My guess is that it’s Mr and Mrs Daily Mail. Even though they’ve been known to have an awkward fumble in the past, they’d feel terribly embarrassed in the supermarket if they heard the lyrics “Sex in the air/I don’t care, I love the smell of it” blaring over the vegetable aisle, and we couldn’t possibly have them blushing as they buy their aubergines. I admit to cringing a little bit at the sheer bluntness of the lyrics (the ‘smell of sex’ seeming like the sort of thing a particularly rampant edition of Mills and Boon would hide within its pages).
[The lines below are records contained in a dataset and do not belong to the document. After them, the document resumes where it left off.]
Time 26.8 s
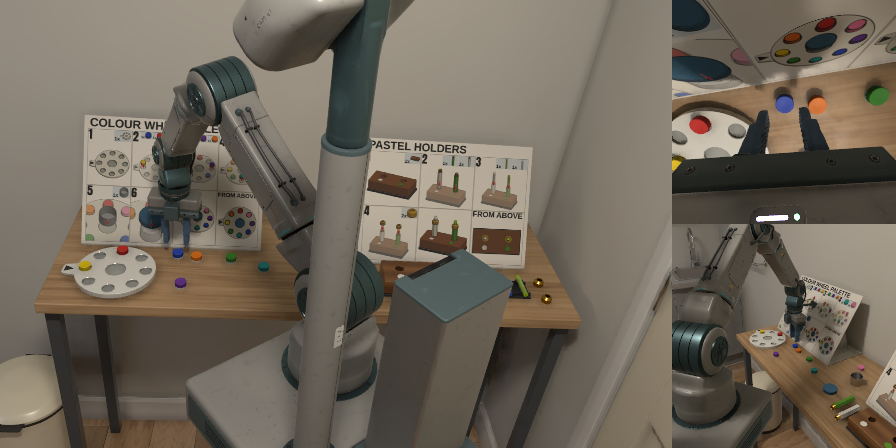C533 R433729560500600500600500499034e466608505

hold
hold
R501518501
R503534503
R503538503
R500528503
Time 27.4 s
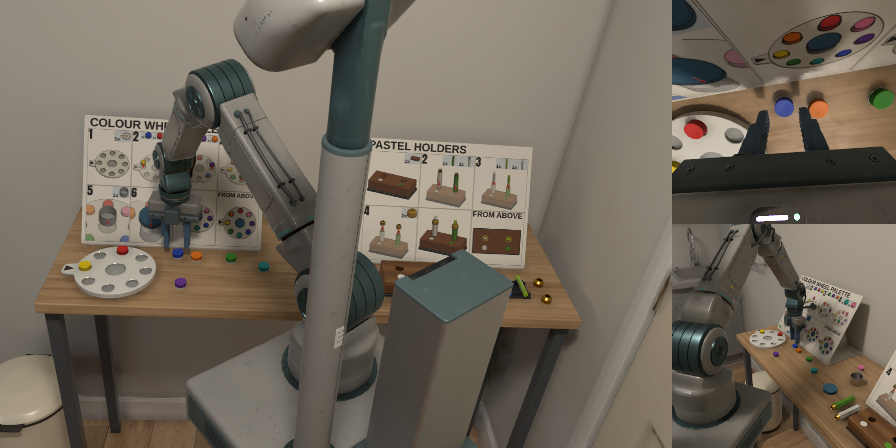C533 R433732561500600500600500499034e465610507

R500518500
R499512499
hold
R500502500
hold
But it’s that sort of repressed thinking that Rihanna is possibly trying to counter by being so blunt about it. After all, it is one of the few taboos we have left, along with liking Rebecca Black and queue-jumping. Alternatively, and more likely, she’s using the shock value to her advantage, getting rebellious/liberal (delete where appropriate) teens and twenty-somethings to part with their cash to propel her album to the top of the charts. In the process, though, it’s still desensitising a taboo. And perhaps ‘The Man’ doesn’t like that, because there’ll be less shock value when the next MP is shamed for his late-night soirees with dominatrices (my money’s on George Osborne), and less people will buy his papers. Alternatively, is the censor trying to create new swear words in ‘sex’, ‘whips’ and ‘chains’? Are the censors actually trying to help the NHS out by not promoting S&M, and thus reducing the number of whip-related injuries at A&E at 3am? Or is it just to spare a few repressed blushes? We’ll never know. But the question is, if it’s ok for Lady Gaga to be bluffing with her muffin, why can’t Rihanna be giving pain with chains?
*This blog does not harbour any genuine disregard towards readers of the Daily Mail. It’s just banter.